She remembers a lot about her best friend, over the years. It's as though memories flash before her almost constantly and the green, green eyes of her daughter do little to help. She remembers the dirty, shoeless kid she had been back in the day and then the woman who was never without the most expensive pair of boots in the shop. People called her vain but Michelle knew what it meant to her. She knew those shoes symbolised where she'd come from, where she'd escaped, what she had never had. Over time, they came to symbolise everything she wanted to give her daughter and now, everything she would never be able to.
Eventually, they would come to symbolise everything Michelle would give the little girl she affectionately named Grace, everything Carla would want her to have. She remembers a conversation with her back when they were kids with a past far too old for their small age. Grace had been Carla's favourite choice for Ryan's name had he been a girl and it seemed fitting, something to keep her memory ever living, even if she wasn't.
As your guardian I was instructed well to make sense of God's love in these fires of hell. No I don't expect you to understand, just to live what little life your broken heart can.

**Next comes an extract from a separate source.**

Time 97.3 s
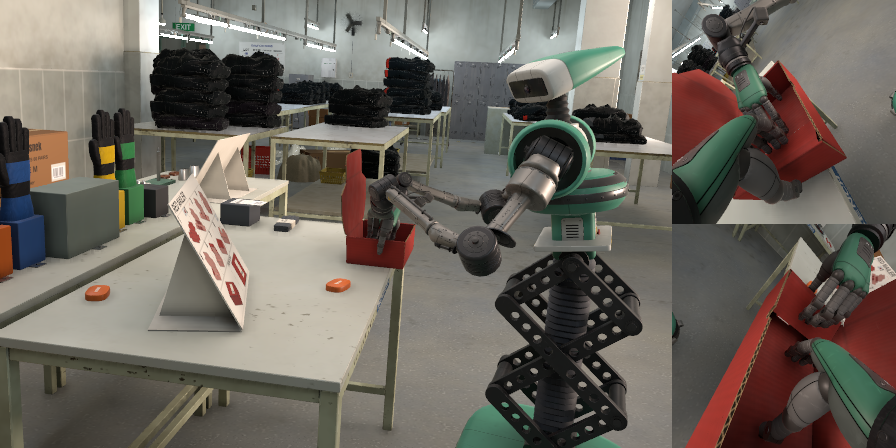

Michelle sinks down onto the sofa of the flat that had once held so much hope for her best friend. It may have been the first place she ever felt truly loved, truly safe and with a chance of a normal life. It's eerily quiet, except the sound of Grace's gentle, unknowing breathing and Michelle think's she'd do anything to hear Carla's sharp tongue and biting comments cutting through the air. She knows she should put the baby down but she doesn't know how, as though letting her go is letting Carla go.
Nick.
He had told her the last thing he wanted was to be anywhere near the child he had conceived with his not incredibly long term partner. She knows it would have torn Carla apart, but she almost cannot blame him. Looking at the three-week old child was to look at Carla and she knew it was only going to get worse. She could imagine in years to come, hearing the little girl laugh and only hearing her mother. She felt an ache for the baby that would never know her mum, that would never truly understand the extent of her fight, of what she had come through only to have it taken away at the last hurdle. She had everything taken away when she was finally getting everything she hadn't even known she'd wanted. It was life's biggest tragedy. A sick joke. Cruel, but Michelle knew cruel all too well.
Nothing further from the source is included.